We now have 14 approved antiretrovirals—that’s 300-plus possible three-drug combos to browse—but zip conclusive data on how best to use ’em. Which regimen to start with? What to do if it fails? Which drugs to add or subtract, and when?  Let’s hope these questions of treatment strategy start getting answers once the Treatment Data Project (TDP) website is pulsating with a million HIVer profiles. Until then, POZ promises to do our best to keep you ahead of the data curve. Here are four new tunes, so start humming:

Protease-Sparing Regimen: Just what it says. An antiretroviral combo that doesn’t include a protease inhibitor, usually two nucleoside analogs (most likely AZT/3TC, d4T/ddI or d4T/3TC) and one NNRTI (nonnucleoside reverse-transcriptase inhibitor) such as nevirapine (Viramune), delavirdine (Rescriptor) or efavirenz (Sustiva). Initially, sparing protease was a strategy for those in whom the drugs caused too-severe side effects or failed altogether. Now, as protease-related toxicities increase, more HIVers are adopting this as their first therapy.

Salvage Therapy: A last-ditch option when all standard therapies have failed. For those like our own Stephen Gendin whose supervirus has burned through virtually all combinations, this strategy may include still-unapproved therapies or a regimen of six, seven or more antiretrovirals, known as…

Kitchen-Sink Therapy: A little bit of everything when nothing else is working. These multidrug regimens often include two nukes, two proteases, an NNRTI plus the cancer-med-turned- anti-HIV-drug, hydroxyurea, and perhaps a nucleotide analog (adefovir/Preveon). Their current catch phrase is “CPR for HAART failure”—Complex Protective Regimen for Highly Active AntiRetroviral Therapy failure.
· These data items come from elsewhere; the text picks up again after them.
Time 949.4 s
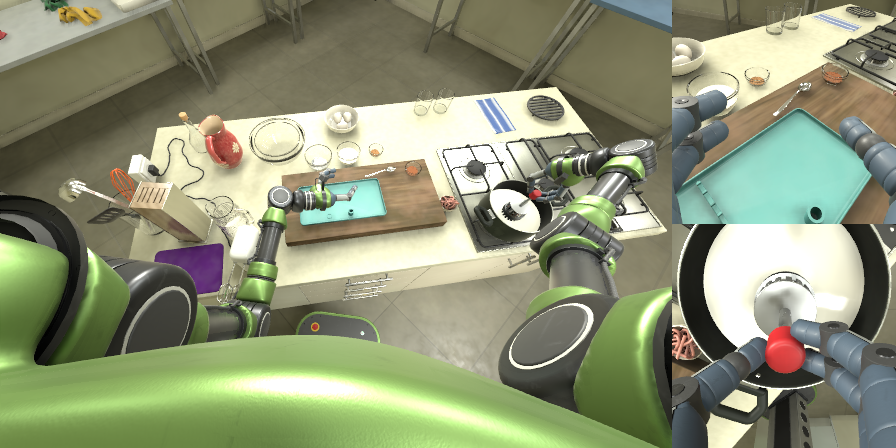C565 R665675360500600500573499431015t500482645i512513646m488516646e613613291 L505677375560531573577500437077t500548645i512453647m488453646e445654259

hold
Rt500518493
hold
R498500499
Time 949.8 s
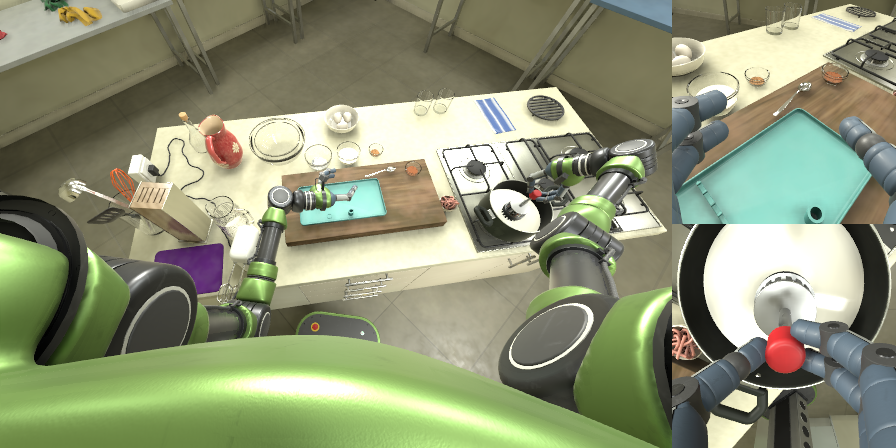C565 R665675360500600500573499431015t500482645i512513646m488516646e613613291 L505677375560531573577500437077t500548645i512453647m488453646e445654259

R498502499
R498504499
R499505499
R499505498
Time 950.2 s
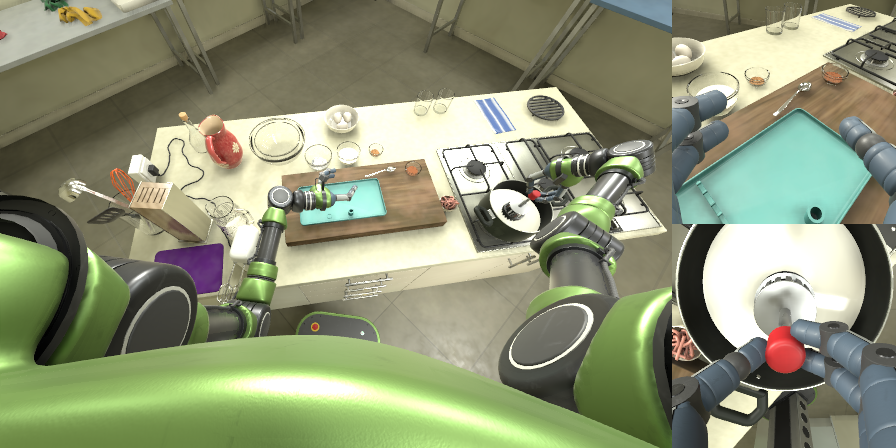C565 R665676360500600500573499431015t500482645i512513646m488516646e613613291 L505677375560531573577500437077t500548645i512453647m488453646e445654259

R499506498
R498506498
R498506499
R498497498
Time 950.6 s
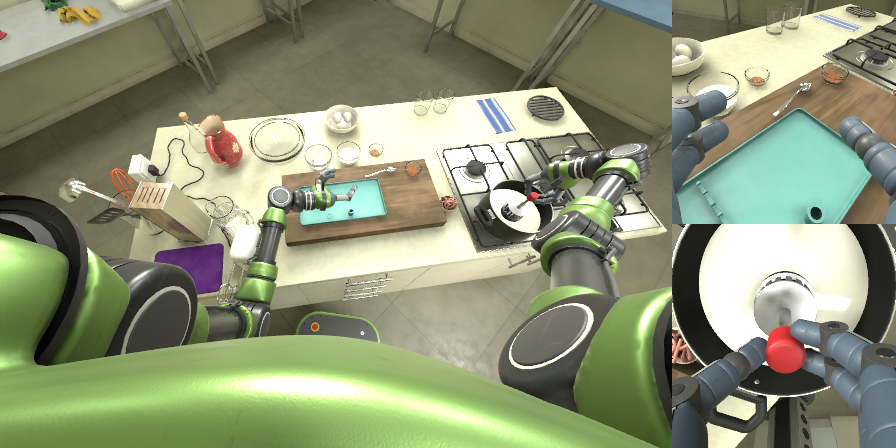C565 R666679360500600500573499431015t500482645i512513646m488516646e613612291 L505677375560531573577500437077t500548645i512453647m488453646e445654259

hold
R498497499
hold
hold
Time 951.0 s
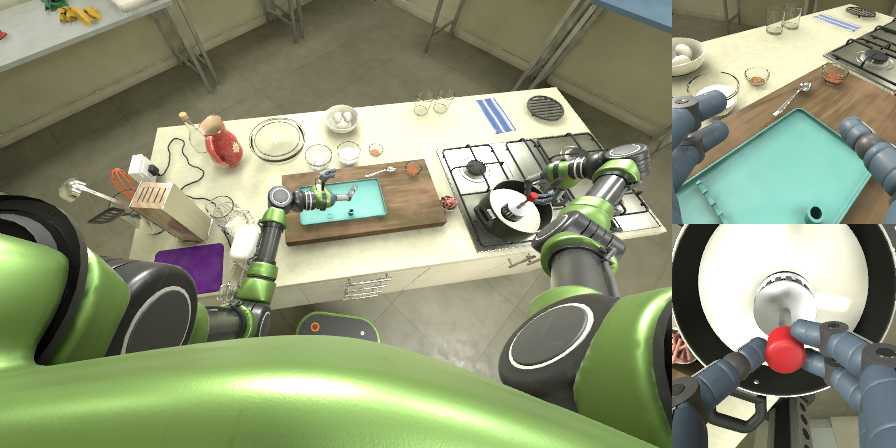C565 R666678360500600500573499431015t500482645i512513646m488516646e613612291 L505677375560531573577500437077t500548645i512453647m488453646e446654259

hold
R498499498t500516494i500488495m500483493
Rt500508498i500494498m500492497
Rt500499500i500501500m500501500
Induction Therapy and Maintenance Therapy: Originally used in cancer chemotherapy, this strategy is based on first mounting a heavy, multidrug assault that destroys most of the virus, and then following up with a sustained regimen of fewer drugs (and fewer toxicities and side effects) that can keep it suppressed. Alas, trials so far show this doesn’t work with current HIV drugs.